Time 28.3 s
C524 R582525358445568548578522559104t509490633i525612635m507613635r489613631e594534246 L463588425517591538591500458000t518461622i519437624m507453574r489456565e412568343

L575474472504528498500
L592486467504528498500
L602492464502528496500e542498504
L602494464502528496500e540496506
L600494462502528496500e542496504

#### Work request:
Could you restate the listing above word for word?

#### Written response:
Time 28.3 s
C524 R582525358445568548578522559104t509490633i525612635m507613635r489613631e594534246 L463588425517591538591500458000t518461622i519437624m507453574r489456565e412568343

L575474472504528498500
L592486467504528498500
L602492464502528496500e542498504
L602494464502528496500e540496506
L600494462502528496500e542496504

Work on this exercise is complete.